Schulklassen:"Die Obergrenze müsste bei 25 Schülern liegen"

Mehr Störfaktoren, schlechtere Lernergebnisse: ein Schulwissenschaftler über die Probleme in großen Klassen.

Eltern, Lehrer und Schüler klagen über große Klassen. Die Auswirkungen der Klassenstärke auf den Unterricht hat Fritz Haselbeck in einer groß angelegten Studie untersucht. Der Pädagoge und Didaktik-Dozent an der Universität Passau hat 800 Schüler und 400 Lehrer der Hauptschule befragt - und kommt zu klaren Ergebnissen.

Schulklassen: "Die Obergrenze müsste bei 25 Schülern liegen"

Erstklässlerin Angelina sitzt neben einer "Lärmampel", die die Schüler auf hohen Geräuschpegel aufmerksam machen soll.

(Foto: Foto: ddp)

SZ: Herr Haselbeck, wie wirkt sich die Klassenstärke auf den Unterricht aus?

Haselbeck: Meine Resultate zeigen, dass große Klassen den Lernprozess stark negativ beeinflussen. Denn es gibt deutlich mehr und massivere Störfaktoren wie Unruhe und Lärm. Außerdem sind die Schüler unkonzentrierter. In Klassen mit mehr als 30 Kindern leidet auch das soziale Klima enorm.

SZ: Inwiefern?

Haselbeck: In großen Klassen werden Schüler häufiger ermahnt, Lehrer drohen ihnen und geben öfter Strafarbeiten auf. Das macht Lehrer wie Schüler auf Dauer unzufrieden und kann deren Beziehung dauerhaft schädigen.

SZ: Strafarbeiten, Drohungen - ist das Alltag in großen Klassen?

Haselbeck: Natürlich ist das nicht immer so, aber die Häufigkeit solcher autoritären Erziehungspraktiken nimmt in großen Klassen deutlich zu.

SZ: Welche Vorteile haben kleine Klassen?

Haselbeck: Kleine Klassen steigern die Lernmotivation und stärken das Miteinander. Sie entsprechen in der Regel gut koordinierten Lernteams. Schüler haben mehr Vertrauen zum Lehrer. Konflikte können dadurch rasch bereinigt werden. Störer können nicht in der Menge abtauchen. Weil Lehrer weniger reglementieren müssen, bleibt mehr Zeit für den Unterricht. Die Lernatmosphäre ist schlicht entspannter.

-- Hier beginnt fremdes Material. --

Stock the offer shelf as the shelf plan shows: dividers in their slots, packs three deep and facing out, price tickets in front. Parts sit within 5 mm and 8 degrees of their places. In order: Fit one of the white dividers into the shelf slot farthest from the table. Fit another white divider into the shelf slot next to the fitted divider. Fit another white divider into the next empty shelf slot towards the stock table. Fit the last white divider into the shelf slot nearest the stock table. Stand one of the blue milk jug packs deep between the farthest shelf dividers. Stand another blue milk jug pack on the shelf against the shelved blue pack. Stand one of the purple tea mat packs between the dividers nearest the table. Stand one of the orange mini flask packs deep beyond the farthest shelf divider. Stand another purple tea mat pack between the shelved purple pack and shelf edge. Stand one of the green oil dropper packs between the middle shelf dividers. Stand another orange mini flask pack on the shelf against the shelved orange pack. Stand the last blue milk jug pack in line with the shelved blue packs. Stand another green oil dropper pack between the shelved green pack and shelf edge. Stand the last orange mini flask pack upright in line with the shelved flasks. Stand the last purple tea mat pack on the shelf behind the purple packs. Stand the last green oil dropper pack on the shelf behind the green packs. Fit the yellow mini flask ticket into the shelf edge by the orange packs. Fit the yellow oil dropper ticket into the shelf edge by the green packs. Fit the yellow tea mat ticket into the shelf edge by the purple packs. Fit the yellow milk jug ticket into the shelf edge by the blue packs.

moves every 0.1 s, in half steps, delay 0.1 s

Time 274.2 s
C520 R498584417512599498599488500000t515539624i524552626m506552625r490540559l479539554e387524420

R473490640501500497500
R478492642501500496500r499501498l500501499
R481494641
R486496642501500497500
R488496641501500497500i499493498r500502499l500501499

SZ: Realschulen haben in Bayern die größten Klassen mit bis zu 37 Schülern. Lassen sich Ihre Erkenntnisse auf andere Schularten übertragen?

Haselbeck: Eine definitive Antwort kann ich darauf nicht geben. Das müsste man gesondert untersuchen. Schließlich gehören Realschüler und Gymnasiasten nicht so bildungsfernen Schichten an wie Hauptschüler. Ich gehe aber davon aus, dass die Ergebnisse zum Teil auch für andere Schularten zutreffen.

SZ: In den 60er Jahren saßen zuweilen 40 Kinder und mehr in einer Klasse. Warum wird das heute zum Problem?

Haselbeck: Die gesamte Schulsituation hat sich grundlegend geändert. Kinder sind heute einer Flut von Reizen und Informationen ausgesetzt, sie sind unruhiger und mehr egozentrisch ausgerichtet. Deshalb brauchen sie eine stärkere individuelle Förderung sowie neue Wertbezüge und Lerninhalte, die ihnen in einer unsicheren Welt Orientierung bieten. Vor hohe Hürden stellt sie auch zu viel Lernstoff.

SZ: Die CSU hat sich vor kurzem verpflichtet, Klassen mit mehr als 33 Schülern zu verkleinern. Genügt das?

Haselbeck: Meine Forschungsergebnisse zeigen ganz klar, dass dies nicht ausreicht. Angesichts der veränderten Lernbedingungen und vielseitigen Belastungen der Lehrer und Schüler müsste die Obergrenze bei 25Schülern liegen.

SZ: Das Kultusministerium beruft sich gerne auf Studien, wonach die Unterrichtsqualität nicht von der Klassenstärke abhängt. Sind diese nun widerlegt?

Haselbeck: Politiker berufen sich oft auf veraltete Studien. Viele dieser Untersuchungen sind allein auf den Aspekt der kognitiven Leistung ausgelegt. Es reicht aber nicht aus, immer nur nach Noten zu fragen. Es geht ja nicht der Kopf allein zur Schule, sondern der ganze Mensch. Lehrern und Schülern ist es wichtig, dass sie gut miteinander auskommen und gemeinsam erfolgreich lernen können. Momentan ist das leider nicht immer so.